El vigilante mira el reloj con impaciencia. Ya solo falta una hora para el tren. Estará en el andén un cuarto de hora antes y esta vez, al cambiarse, solo guardará la defensa de goma en su taquilla. Los grilletes irán con él.

“Buenas, verá…-le dijo la chica a la taquillera de la estación-, es que ayer creo que se me cayó aquí un gorro así como rojo. ¿Lo habrán encontrado?”.

Después de mirar al interior de un armario, la taquillera le dijo que no. Ella dio las gracias y subió las escaleras hacia el andén segundo para coger el último tren. “¿Qué hago ahora?”.

El vigilante, que había escuchado desde su oficina la pregunta, se asomó a la puerta interior de la taquilla para ver a la chica, pero llegó tarde. Salió apresurado al andén y distinguió a una joven con vaqueros y deportivas y cazadora blancas, de larga melena lisa,  castaña, subiendo las mecánicas para ir al segundo andén.

El vigilante se cambió de ropa con rapidez y guardó la caperuza roja y las esposas en el profundo bolso de su anorak.
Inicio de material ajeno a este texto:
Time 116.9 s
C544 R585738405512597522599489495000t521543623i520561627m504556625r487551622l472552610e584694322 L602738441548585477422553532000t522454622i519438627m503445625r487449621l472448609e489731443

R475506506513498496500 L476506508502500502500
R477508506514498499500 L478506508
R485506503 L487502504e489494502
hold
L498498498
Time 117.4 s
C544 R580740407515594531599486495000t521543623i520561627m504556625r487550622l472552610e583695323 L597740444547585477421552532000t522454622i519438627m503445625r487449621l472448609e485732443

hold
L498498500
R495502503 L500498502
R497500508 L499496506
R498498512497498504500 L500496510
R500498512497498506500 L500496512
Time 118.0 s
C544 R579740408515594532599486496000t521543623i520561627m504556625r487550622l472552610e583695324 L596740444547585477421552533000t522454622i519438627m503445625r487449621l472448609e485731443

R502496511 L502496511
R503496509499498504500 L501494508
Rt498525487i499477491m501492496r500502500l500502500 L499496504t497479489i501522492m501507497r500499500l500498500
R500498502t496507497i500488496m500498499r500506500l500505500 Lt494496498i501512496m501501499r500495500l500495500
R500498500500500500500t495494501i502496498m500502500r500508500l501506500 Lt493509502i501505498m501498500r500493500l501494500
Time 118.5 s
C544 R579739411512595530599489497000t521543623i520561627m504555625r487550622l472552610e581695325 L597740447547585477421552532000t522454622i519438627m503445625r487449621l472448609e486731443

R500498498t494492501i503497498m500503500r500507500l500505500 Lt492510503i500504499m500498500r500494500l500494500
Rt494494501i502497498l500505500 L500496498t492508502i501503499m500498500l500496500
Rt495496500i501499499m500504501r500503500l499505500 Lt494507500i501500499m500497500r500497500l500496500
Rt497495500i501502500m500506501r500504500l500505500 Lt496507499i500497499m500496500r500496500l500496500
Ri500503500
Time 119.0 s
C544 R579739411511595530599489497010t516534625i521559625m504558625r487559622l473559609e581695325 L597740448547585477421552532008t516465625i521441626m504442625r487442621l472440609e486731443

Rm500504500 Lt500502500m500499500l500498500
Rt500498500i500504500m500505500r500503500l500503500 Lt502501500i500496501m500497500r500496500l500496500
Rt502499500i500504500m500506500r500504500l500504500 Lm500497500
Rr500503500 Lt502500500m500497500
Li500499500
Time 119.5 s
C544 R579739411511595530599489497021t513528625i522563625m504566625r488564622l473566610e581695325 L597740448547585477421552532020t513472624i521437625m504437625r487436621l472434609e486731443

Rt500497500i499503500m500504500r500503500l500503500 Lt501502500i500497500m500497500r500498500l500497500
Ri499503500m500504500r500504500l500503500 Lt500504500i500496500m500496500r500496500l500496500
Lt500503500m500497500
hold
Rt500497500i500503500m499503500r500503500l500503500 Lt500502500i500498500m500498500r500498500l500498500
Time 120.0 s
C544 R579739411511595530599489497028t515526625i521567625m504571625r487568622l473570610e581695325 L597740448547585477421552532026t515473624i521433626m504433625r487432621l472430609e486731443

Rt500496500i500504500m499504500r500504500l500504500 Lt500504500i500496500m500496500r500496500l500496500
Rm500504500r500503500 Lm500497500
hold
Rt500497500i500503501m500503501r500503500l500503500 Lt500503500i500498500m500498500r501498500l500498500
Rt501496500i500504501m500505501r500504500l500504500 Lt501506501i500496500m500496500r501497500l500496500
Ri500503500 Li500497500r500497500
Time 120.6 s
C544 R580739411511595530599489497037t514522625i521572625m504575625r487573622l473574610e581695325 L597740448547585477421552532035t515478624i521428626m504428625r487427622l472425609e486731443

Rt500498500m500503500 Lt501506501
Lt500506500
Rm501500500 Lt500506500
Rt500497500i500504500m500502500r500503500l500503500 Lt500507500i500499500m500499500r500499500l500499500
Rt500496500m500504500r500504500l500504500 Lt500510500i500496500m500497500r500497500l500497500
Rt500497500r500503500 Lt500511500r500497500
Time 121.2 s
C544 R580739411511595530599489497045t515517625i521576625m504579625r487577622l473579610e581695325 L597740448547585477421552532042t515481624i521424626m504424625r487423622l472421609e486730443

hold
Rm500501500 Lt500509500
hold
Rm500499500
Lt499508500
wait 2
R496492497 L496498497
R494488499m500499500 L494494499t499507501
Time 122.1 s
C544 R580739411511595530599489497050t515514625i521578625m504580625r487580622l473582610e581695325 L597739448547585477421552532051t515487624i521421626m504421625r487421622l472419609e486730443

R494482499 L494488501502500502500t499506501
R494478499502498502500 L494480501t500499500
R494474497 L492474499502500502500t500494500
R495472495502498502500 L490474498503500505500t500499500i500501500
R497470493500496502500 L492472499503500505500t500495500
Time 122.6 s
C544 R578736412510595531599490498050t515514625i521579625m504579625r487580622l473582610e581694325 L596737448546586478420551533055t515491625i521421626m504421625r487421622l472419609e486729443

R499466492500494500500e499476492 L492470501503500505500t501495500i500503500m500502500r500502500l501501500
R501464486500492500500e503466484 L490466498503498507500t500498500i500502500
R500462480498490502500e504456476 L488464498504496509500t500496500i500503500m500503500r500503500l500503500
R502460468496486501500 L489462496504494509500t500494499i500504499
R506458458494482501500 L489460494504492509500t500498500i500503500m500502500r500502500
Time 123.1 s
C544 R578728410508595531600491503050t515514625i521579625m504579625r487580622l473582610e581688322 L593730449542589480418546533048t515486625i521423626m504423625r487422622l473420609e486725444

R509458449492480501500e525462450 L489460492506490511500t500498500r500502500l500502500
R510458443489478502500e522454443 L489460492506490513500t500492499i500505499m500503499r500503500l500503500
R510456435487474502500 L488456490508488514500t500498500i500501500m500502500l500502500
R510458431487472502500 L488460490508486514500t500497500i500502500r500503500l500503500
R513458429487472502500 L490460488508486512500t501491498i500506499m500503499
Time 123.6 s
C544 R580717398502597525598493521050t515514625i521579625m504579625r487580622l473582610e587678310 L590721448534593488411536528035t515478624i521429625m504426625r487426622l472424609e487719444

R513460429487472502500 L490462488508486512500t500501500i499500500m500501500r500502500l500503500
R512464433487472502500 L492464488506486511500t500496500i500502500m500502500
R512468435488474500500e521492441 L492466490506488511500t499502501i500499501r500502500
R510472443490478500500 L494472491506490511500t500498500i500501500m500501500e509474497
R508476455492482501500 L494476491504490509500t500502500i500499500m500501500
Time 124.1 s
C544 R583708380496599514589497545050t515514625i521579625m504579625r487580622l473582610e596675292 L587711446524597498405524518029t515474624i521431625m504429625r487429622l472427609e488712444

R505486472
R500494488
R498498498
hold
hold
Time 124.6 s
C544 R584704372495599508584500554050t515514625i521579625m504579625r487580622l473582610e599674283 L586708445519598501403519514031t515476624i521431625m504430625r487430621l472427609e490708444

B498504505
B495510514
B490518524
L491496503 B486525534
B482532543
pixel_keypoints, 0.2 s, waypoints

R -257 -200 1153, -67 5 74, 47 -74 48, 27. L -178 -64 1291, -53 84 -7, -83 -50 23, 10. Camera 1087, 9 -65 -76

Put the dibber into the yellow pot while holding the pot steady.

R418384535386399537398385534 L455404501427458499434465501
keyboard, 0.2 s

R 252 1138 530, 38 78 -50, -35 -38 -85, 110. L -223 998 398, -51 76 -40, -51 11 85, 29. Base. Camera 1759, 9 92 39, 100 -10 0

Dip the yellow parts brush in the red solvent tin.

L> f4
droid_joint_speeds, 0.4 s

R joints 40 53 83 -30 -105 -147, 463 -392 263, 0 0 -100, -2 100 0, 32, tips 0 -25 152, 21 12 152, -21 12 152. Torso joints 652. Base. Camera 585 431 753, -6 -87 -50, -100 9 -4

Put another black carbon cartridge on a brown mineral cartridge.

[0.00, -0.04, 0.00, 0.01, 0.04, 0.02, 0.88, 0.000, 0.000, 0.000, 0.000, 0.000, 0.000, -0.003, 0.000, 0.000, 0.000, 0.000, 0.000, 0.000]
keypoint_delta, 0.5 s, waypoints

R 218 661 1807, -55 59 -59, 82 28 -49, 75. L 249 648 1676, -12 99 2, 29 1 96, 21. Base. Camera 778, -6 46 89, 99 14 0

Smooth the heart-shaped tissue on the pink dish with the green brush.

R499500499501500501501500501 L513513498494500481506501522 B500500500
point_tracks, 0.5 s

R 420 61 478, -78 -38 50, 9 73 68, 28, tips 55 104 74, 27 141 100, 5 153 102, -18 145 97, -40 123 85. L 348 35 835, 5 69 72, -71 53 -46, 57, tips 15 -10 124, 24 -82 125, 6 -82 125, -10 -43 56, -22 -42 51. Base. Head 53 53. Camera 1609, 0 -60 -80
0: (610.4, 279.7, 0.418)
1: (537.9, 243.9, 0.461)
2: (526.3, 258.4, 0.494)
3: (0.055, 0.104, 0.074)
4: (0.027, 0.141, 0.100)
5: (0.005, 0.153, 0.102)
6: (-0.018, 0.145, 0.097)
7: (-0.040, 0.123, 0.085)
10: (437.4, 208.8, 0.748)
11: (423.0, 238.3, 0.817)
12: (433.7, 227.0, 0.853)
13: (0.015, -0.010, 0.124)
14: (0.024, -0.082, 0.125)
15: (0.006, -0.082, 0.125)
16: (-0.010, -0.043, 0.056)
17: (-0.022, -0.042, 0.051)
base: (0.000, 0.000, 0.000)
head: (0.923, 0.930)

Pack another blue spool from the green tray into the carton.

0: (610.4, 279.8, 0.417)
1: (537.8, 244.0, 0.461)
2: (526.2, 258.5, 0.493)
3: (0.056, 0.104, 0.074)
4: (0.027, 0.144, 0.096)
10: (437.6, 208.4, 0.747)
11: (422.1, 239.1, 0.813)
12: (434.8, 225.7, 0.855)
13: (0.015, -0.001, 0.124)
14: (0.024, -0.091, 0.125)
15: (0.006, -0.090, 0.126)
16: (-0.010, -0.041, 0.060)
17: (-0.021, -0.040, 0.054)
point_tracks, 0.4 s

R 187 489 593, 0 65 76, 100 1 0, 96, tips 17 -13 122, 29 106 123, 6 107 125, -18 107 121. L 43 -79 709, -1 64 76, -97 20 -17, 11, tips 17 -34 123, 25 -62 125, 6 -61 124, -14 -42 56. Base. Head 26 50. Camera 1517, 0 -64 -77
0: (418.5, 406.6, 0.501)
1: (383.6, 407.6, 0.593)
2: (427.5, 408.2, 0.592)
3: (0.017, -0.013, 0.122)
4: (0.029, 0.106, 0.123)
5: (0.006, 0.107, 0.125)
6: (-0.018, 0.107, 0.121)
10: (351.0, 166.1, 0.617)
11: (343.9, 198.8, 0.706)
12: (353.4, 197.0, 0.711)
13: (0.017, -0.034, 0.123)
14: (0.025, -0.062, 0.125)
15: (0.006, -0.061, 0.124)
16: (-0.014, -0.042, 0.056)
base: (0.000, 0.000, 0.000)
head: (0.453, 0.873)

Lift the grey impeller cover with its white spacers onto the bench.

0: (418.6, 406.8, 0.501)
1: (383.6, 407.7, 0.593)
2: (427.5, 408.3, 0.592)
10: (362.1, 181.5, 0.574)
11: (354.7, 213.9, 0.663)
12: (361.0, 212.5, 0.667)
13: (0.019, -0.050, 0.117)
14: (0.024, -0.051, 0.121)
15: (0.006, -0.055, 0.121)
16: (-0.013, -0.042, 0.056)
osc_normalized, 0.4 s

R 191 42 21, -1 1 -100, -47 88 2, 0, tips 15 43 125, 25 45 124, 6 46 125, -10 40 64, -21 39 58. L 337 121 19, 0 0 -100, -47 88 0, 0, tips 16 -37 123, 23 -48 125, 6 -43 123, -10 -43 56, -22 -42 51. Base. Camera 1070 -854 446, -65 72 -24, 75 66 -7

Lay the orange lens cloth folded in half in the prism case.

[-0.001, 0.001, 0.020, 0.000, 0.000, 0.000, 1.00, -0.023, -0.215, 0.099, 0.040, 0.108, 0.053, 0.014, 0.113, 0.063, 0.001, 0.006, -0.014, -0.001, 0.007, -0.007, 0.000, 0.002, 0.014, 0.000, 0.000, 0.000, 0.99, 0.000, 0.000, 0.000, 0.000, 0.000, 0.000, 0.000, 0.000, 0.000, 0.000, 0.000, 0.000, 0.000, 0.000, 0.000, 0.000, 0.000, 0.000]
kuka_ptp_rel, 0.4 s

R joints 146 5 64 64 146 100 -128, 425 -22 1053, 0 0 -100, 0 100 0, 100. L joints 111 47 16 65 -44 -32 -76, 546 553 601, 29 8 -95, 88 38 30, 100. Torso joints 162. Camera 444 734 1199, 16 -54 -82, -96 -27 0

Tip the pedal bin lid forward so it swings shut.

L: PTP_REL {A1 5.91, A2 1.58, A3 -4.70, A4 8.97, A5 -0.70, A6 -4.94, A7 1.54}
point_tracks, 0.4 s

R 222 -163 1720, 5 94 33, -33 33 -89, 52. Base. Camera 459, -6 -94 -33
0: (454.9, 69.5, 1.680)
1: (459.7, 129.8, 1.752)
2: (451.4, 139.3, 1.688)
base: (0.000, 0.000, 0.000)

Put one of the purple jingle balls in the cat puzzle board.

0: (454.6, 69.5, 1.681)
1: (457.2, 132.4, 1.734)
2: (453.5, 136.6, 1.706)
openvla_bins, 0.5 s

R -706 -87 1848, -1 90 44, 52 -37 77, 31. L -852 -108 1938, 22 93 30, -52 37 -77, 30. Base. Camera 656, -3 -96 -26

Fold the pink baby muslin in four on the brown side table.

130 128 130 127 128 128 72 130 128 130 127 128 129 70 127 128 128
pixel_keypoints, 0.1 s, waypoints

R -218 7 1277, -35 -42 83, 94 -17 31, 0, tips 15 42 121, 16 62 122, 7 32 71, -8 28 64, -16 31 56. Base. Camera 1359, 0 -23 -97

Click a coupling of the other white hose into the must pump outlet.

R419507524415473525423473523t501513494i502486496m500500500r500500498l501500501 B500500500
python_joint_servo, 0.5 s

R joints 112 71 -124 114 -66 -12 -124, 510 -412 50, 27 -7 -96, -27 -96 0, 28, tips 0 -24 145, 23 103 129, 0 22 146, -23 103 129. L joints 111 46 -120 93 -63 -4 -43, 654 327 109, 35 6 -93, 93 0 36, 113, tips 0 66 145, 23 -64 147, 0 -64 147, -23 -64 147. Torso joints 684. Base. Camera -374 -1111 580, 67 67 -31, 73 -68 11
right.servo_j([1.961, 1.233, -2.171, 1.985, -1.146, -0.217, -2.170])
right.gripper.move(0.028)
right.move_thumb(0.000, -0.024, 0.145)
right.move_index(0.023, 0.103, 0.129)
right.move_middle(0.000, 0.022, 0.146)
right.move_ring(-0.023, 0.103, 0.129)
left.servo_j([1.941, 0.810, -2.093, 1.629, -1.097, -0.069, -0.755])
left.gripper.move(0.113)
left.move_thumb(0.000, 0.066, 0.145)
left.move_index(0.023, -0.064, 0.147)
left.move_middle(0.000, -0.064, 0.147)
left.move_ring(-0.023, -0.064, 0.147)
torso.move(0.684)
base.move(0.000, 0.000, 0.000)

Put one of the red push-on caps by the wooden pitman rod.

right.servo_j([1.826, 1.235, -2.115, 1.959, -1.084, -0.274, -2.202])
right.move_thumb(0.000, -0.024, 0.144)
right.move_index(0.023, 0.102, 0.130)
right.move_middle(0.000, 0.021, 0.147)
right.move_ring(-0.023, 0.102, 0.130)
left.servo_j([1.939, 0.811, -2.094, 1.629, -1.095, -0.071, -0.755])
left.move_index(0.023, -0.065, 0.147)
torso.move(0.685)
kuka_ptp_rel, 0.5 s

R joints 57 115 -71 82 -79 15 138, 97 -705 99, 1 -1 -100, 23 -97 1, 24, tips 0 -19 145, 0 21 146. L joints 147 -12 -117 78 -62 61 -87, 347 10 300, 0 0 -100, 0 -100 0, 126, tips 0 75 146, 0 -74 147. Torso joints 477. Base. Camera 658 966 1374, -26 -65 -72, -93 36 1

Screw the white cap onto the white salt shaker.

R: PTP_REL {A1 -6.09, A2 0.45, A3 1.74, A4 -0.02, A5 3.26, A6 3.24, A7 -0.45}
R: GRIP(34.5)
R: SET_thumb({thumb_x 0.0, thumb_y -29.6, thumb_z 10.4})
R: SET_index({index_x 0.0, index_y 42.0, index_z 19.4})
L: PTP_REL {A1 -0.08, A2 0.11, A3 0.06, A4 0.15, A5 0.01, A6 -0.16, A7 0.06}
Pocas personas en el segundo andén. El tren, casi vacío, avanzó con un pitido adentrándose en el túnel. Él se sentó frente a ella y la miró con descaro. Ella esquivó su mirada.  Luces, sombras, paradas, pitidos, arranques. Los ojos del hombre se humedecían. El gesto de la chica se endurecía. Iba agarrada a su móvil, como quien se abraza a un salvavidas. “Mierda, hoy mamá no puede venir a buscarme”. Sacó un coletero y recogió su melena en un moño.
Llegó el momento de bajarse en el solitario apeadero. La chica corrió por la calle sin coches, sin casas. Él corrió detrás.

-¡Espera! Gritó jadeante. ¿Es tuyo este gorro?

La chica se paró en mitad de ninguna parte, esperanzada. Él la alcanzó. Acariciaba con su mano las esposas mientras con su mirada de lobo recorría el entorno, buscando dónde devorar a su presa.